China Finally Accepts Cruelty-Free Cosmetic Testing.


Making It Up To Animals: China Finally Accepts Cruelty-Free Cosmetic Testing

By Alisa Manzelli on November 4, 2016


In a major victory for lab animals, China has finally accepted the first non-animal testing method for cosmetics.

This breakthrough can be attributed to the scientists at the Institute for In Vitro Sciences (IIVS)–a non-profit institution focused on developing non-animal research methods–who have developed a 3T3 Phototoxicity method that measures a chemical’s potential harm by exposing it to light rather than injecting or applying it onto rabbits, mice, or other lab animals.
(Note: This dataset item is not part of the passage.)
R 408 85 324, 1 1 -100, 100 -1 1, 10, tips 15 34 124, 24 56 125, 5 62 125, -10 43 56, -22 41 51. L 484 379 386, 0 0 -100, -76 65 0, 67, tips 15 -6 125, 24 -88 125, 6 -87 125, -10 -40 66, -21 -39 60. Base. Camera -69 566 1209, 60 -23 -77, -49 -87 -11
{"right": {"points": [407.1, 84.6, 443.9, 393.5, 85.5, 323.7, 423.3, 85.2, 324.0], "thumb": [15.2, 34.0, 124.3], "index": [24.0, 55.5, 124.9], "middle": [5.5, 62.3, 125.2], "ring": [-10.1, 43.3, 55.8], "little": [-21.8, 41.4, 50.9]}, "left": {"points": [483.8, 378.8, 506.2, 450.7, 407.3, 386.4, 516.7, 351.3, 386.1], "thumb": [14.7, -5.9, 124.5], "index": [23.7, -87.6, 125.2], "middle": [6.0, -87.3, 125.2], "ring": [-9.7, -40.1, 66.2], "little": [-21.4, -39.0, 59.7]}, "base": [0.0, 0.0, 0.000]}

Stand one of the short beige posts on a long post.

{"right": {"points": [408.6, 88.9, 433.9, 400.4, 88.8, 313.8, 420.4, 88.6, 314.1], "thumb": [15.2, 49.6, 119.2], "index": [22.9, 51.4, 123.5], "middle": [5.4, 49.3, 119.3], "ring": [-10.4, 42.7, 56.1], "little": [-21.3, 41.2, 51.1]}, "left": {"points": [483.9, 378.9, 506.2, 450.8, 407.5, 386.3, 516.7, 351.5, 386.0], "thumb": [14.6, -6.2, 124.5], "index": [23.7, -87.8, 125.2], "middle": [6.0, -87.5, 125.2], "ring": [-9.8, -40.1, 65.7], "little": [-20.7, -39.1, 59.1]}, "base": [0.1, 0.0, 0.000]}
This practice is already in widespread use throughout the U.S. and the E.U., but soon, for the first time ever, the China Food and Drug Administration (CFDA) will recognize the cruelty-free data as acceptable for safety evaluations of cosmetic ingredients.

The institution’s groundbreaking work began with a grant from PETA after the animal rights group exposed China’s requirements for cosmetics tests in 2012. The scientsits have since traveled to China several times over the past four years to offer expertise and guidance regarding animal testing alternatives.

In 2010, China surpassed the U.S. as the largest manufacturer of consumer goods in the world. But since the Chinese government currently requires all cosmetic companies to pay for cruel animal experiments in order to sell imported and specialty cosmetic products in China, this makes it extremely difficult for cruelty-free companies in the U.S. to sell their products internationally.

“The anticipated publication by CFDA is an extremely important step for China,” co-founder and president of IIVS Erin Hill says. “It clearly demonstrates China’s commitment to modernize their testing requirements and reduce their reliance on animal models.”

These cosmetic companies include major brands like including Avon, Estée Lauder, and Mary Kay, which for years had been featured on our list of companies that don’t test on animals.

Fortunately, this newly accepted testing method will spare thousands of animals from lives of pain and suffering.

“Some U.S. cosmetics companies sold out when they quietly paid for tests on animals in China, but now, there will be a little less suffering in Chinese laboratories and a little less blood on corporate hands,” Kathy Guillermo, PETA’s senior vice president, said in a statement.


IIVS is currently in the process of developing training programs to assist scientists in China as they begin using the new testing method. Once the CFDA officially publishes the scientists’ work, the non-animal alternative can be used to determine the safety of cosmetics, personal care products, and other individual ingredients.

A statement from PETA reads:

“PETA is proud to have contributed to this effort, and congratulates the scientists at IIVS for their critical work helping to end the Chinese government’s requirements for tests on animals for cosmetics.”

We applaud all of those involved in putting an end to animal testing in China, and we hope all cosmetic companies will adopt cruelty-free testing methods.